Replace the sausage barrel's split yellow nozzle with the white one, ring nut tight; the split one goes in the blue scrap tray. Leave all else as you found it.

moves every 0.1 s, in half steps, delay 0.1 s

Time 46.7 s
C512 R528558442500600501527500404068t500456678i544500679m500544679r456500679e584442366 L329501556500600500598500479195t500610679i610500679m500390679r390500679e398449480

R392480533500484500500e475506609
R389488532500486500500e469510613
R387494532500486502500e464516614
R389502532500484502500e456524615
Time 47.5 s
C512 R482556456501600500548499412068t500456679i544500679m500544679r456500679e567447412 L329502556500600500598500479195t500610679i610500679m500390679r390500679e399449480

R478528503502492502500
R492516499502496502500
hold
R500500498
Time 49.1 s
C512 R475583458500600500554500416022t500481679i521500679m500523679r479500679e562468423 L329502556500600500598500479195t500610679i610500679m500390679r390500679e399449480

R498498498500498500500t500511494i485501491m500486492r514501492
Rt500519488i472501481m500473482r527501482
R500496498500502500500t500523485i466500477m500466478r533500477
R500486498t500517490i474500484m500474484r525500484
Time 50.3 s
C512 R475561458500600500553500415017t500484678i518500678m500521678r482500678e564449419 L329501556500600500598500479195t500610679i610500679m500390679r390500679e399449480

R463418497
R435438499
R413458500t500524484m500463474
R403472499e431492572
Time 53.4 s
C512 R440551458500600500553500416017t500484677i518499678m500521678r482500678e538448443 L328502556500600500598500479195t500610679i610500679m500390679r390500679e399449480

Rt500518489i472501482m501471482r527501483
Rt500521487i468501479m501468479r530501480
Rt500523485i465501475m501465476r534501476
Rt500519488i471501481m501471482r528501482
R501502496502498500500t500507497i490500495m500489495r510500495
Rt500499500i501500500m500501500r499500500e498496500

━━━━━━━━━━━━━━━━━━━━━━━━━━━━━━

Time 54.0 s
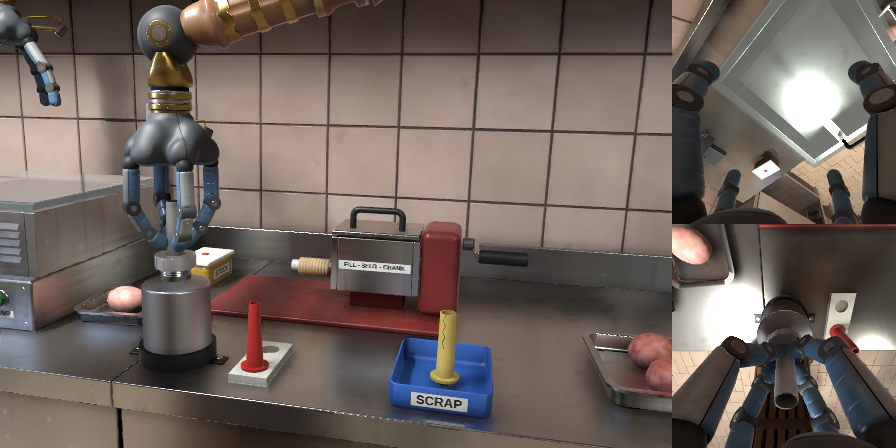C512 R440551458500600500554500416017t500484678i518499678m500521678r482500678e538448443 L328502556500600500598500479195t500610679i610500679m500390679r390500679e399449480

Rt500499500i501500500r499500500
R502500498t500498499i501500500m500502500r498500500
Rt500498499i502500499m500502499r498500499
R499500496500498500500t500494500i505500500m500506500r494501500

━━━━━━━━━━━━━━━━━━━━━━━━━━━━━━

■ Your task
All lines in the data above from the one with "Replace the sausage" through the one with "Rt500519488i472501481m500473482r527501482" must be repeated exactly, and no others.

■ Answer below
Replace the sausage barrel's split yellow nozzle with the white one, ring nut tight; the split one goes in the blue scrap tray. Leave all else as you found it.

moves every 0.1 s, in half steps, delay 0.1 s

Time 46.7 s
C512 R528558442500600501527500404068t500456678i544500679m500544679r456500679e584442366 L329501556500600500598500479195t500610679i610500679m500390679r390500679e398449480

R392480533500484500500e475506609
R389488532500486500500e469510613
R387494532500486502500e464516614
R389502532500484502500e456524615
Time 47.5 s
C512 R482556456501600500548499412068t500456679i544500679m500544679r456500679e567447412 L329502556500600500598500479195t500610679i610500679m500390679r390500679e399449480

R478528503502492502500
R492516499502496502500
hold
R500500498
Time 49.1 s
C512 R475583458500600500554500416022t500481679i521500679m500523679r479500679e562468423 L329502556500600500598500479195t500610679i610500679m500390679r390500679e399449480

R498498498500498500500t500511494i485501491m500486492r514501492
Rt500519488i472501481m500473482r527501482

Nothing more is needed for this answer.